4.  TRANSPORTATION: Unless otherwise stipulated on the face of this Order or as modified by routing letter from Buyer's Purchasing Agent, goods covered by this Order shall be shipped "FOB destination".  Risk of loss and title to said goods to pass to Buyer only upon delivery to Buyer's specified end destination.  Delivery in advance of the specified Buyer's shipping date, however, will not cause passage of title, transfer of risk of loss and/or establish FOB point.  Transportation charges on goods delivered FOB destination must be prepaid.  No charges for unauthorized transportation will be allowed.  Any unauthorized shipment which will result in excess transportation charges must be fully prepaid by the Seller.  Unauthorized transportation charges not prepaid will be offset by Buyer.

5.  INVOICING and TIME OF PAYMENT: After each shipment of Goods or Service provided under this order, Seller shall send a separate invoice, including entire purchase order number, release number, line number and item numbers accompanied (if applicable) by a bill of lading or express receipt.  Payments to the Supplier for satisfactory performance of the Supplier Work shall be made based on the date of receipt of a McGregor approved Supplier invoice or such time as required by applicable state law, whichever is earlier. Payment will be issued based upon McGregor's payment processing schedule.

6.  INSPECTION:  All Goods may be inspected and tested by Buyer, at all reasonable times and places.  If the Goods are defective or otherwise not in conformity with the requirements of this order, Buyer may, by written notice to Seller; (i) rescind this order as to such Goods; (ii) accept such Goods at an equitable reduction in price; or (iii) reject such Goods and require, at the Buyer's discretion, delivery of replacements or credit for the defective Goods.

7.  WARRANTIES: In addition to all other express or implied warranties, Seller warrants that the Goods will be (i) free from defects in workmanship and materials; (ii) free from defects in design except to the extent that such Goods comply with the detailed designs provided by Buyer; (iii) suitable for all purposes, if any, which are stated on the face of this order; and (iv) in conformity with all the other requirements of this order.

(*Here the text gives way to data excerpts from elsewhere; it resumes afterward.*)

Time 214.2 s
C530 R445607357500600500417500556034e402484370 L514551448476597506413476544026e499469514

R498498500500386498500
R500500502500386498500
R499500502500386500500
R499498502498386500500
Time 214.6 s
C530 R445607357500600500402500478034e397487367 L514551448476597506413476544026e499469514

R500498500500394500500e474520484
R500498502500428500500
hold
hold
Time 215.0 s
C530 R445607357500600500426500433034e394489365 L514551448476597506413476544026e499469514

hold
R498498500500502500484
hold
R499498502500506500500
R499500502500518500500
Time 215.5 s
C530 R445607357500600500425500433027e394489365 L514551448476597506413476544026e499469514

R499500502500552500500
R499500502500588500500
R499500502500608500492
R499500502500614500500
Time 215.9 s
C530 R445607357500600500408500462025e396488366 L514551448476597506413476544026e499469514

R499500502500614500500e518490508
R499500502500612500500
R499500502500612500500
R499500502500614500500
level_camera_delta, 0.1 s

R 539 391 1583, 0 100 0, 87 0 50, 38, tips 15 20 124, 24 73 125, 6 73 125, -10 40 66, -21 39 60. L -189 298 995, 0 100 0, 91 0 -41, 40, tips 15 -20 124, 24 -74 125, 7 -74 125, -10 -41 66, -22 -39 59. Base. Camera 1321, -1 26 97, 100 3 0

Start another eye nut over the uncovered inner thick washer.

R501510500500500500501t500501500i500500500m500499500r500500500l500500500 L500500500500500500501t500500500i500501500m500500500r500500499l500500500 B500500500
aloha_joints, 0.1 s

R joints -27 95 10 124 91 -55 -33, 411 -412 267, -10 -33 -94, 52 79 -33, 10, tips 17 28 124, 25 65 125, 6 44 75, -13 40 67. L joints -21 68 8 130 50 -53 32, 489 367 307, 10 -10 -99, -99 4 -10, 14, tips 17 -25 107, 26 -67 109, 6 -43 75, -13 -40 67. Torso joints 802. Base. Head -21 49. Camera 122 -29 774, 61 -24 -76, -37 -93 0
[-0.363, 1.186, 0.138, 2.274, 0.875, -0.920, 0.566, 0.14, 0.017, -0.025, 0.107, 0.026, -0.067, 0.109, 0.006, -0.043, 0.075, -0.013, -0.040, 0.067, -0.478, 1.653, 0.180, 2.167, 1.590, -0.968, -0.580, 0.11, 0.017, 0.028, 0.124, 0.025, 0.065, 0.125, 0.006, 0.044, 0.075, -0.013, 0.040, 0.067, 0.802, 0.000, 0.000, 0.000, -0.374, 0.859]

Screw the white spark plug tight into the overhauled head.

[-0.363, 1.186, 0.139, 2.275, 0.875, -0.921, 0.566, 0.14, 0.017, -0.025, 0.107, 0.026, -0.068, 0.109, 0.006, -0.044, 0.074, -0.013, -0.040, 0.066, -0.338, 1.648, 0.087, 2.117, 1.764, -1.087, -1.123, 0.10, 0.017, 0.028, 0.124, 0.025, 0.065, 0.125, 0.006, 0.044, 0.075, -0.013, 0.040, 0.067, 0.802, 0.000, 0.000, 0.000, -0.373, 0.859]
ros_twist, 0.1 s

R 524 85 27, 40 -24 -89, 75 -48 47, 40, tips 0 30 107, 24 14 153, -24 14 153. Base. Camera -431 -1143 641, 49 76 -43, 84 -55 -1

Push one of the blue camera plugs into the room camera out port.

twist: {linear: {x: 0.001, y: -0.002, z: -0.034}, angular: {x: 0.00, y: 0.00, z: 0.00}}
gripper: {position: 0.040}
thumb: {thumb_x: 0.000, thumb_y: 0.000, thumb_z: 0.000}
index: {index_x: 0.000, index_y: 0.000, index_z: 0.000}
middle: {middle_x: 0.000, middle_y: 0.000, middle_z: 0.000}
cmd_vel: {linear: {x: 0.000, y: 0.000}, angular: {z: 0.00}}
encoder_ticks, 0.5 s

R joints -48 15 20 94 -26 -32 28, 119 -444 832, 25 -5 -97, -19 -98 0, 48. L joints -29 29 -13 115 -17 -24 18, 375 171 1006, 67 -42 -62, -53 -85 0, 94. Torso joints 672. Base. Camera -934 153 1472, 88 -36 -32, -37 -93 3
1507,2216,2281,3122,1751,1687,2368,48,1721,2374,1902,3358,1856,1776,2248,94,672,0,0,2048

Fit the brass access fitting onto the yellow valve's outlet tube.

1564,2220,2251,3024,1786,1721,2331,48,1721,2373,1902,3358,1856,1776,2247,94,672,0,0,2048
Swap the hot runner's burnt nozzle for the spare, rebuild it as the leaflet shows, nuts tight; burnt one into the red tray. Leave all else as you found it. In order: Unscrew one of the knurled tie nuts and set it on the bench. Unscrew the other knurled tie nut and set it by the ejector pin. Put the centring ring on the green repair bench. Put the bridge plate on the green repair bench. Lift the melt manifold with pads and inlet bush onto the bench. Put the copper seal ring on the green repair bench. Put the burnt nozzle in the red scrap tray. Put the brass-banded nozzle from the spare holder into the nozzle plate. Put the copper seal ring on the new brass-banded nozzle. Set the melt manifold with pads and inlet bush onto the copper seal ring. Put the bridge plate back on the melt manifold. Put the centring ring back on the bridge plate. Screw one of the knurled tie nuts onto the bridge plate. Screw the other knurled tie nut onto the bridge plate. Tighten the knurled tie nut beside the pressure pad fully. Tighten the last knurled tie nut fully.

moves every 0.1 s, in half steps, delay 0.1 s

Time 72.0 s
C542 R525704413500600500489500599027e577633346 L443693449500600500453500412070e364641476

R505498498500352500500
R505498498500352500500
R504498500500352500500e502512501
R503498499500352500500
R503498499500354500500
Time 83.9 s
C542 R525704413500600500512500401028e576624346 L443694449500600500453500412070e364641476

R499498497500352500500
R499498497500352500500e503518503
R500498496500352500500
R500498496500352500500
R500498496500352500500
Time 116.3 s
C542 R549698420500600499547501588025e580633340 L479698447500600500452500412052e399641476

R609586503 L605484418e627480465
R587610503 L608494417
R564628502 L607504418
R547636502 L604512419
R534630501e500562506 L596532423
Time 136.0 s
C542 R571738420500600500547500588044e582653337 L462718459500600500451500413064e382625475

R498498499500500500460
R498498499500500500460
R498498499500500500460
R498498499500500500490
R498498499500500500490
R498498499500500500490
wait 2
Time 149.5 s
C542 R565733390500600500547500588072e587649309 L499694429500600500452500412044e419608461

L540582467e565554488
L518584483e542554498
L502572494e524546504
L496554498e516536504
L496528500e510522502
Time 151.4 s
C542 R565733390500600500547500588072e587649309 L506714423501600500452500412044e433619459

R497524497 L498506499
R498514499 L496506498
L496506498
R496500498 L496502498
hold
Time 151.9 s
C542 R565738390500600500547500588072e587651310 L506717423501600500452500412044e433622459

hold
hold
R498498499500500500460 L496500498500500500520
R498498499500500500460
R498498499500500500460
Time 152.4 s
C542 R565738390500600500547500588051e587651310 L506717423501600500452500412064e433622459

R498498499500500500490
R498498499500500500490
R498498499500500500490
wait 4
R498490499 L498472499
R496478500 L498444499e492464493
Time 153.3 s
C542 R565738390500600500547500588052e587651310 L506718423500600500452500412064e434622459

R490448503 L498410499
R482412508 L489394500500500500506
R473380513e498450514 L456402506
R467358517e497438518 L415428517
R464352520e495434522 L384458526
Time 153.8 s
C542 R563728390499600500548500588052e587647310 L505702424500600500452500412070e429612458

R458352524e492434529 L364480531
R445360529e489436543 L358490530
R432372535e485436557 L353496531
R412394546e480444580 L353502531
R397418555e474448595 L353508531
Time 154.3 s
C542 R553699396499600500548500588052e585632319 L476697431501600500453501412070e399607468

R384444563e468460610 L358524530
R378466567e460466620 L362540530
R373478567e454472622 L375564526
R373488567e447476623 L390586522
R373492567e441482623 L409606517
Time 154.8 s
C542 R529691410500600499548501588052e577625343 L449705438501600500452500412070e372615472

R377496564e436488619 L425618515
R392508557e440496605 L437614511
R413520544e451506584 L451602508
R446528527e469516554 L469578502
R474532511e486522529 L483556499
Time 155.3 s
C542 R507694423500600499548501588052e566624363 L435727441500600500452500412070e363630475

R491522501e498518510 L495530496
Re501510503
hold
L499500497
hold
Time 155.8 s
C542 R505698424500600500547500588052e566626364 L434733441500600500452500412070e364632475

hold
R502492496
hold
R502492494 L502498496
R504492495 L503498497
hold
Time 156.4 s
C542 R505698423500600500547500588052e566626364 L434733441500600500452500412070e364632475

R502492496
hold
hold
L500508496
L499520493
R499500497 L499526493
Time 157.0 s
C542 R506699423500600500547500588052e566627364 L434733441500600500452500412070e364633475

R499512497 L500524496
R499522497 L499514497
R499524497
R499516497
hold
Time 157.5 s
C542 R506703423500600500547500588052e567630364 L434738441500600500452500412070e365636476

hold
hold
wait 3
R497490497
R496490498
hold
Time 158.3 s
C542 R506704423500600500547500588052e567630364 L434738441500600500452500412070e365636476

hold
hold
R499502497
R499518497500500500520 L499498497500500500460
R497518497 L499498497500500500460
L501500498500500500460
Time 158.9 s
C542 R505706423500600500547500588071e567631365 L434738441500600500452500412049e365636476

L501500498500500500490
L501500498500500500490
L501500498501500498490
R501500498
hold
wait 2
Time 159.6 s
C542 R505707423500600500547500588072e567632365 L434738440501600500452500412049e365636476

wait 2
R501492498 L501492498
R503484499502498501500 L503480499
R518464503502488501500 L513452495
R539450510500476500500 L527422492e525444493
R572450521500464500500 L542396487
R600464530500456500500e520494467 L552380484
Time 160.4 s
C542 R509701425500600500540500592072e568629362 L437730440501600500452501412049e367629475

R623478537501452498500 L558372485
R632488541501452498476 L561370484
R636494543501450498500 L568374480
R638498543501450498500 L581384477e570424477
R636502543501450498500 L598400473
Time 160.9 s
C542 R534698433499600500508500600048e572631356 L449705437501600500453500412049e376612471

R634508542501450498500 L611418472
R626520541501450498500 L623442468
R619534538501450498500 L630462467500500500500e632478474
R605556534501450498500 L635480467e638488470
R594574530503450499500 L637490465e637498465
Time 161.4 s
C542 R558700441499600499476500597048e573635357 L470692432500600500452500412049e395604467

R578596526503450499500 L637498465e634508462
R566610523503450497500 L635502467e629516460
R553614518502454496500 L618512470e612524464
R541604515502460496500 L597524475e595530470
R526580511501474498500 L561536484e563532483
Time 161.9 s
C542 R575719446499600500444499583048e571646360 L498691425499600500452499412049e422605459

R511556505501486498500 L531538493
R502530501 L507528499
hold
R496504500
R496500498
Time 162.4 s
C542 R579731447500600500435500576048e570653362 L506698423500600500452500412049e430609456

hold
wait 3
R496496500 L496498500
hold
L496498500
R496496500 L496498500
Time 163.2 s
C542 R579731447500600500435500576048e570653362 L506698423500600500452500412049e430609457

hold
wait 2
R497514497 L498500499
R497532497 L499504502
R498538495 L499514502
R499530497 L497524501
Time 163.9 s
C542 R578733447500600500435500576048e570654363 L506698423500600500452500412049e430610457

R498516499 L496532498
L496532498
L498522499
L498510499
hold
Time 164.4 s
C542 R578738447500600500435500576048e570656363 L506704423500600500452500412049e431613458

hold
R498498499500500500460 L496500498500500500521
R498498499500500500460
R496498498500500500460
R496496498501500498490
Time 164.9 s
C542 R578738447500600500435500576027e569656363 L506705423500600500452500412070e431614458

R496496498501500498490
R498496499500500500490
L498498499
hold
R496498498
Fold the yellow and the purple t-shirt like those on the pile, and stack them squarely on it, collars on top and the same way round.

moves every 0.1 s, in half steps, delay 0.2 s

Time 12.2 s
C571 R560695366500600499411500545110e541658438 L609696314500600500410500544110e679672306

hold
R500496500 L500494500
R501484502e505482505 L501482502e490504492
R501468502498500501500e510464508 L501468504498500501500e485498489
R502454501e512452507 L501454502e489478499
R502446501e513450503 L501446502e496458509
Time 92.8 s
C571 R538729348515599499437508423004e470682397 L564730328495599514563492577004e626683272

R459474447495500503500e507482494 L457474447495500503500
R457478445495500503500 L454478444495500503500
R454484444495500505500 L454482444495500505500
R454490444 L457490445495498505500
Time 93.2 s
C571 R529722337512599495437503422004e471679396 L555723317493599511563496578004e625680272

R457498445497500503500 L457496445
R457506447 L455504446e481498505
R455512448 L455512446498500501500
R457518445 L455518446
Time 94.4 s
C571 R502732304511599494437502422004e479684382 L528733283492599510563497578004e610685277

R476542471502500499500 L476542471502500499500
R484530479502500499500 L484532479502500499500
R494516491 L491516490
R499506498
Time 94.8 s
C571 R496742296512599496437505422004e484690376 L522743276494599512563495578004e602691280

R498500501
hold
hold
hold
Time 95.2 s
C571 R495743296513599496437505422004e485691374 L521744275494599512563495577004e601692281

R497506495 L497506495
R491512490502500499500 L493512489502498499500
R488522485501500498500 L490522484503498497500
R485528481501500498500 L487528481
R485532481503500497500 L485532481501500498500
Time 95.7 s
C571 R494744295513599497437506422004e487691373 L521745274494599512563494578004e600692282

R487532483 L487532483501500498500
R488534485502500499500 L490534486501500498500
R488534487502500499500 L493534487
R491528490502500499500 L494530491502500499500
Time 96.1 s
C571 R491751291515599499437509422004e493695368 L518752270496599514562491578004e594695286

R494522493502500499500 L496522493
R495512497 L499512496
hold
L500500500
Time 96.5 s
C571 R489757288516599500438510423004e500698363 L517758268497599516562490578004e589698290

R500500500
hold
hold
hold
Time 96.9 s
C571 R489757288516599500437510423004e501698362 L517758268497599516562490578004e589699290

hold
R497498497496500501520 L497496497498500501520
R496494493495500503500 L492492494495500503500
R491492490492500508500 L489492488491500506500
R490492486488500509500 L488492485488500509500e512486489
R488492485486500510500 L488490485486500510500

8.  CHANGES: Buyer may, at any time, by written change order, suspend performance of this order in whole, or in part, make changes in the drawings, designs, specifications, method of shipment or packing, or time or place of delivery of the Goods, reschedule the Services, or require additional or diminished Services without the threat of bill back, and/or invoicing for services, labor, or product without prior approval.

9.  TERMINATION WITHOUT CAUSE: Buyer may terminate, for its convenience, all or any part of this order at any time by written notice to Seller. If such termination causes Seller damages, then upon such termination, Buyer and Seller shall negotiate in good faith an equitable adjustment.

10.  VENUE OF DISPUTE RESOLUTION: This Agreement and all acts and transactions pursuant hereto and the rights and obligations of the parties hereto shall be governed, construed, and interpreted in accordance with the laws of the State of Ohio.  All actions or proceedings relating to this Agreement shall be maintained in a court located in Montgomery County, State of Ohio, and the parties hereto consent to the exclusive jurisdiction of said court and waive any objection in such venue.  Acceptance of this Agreement by the seller nullifies the jurisdiction of any other venue of litigation specified on the seller’s quotation, invoice, and / or contract.  In the event of any dispute or litigation arising hereunder, the prevailing party will be entitled to recover its reasonable attorney’s fees and court costs.  To the full extent permitted by applicable law, the seller shall reimburse McGregor and Associates for any and all other costs or fees incurred by McGregor and Associates in collecting any past due amounts owing by seller.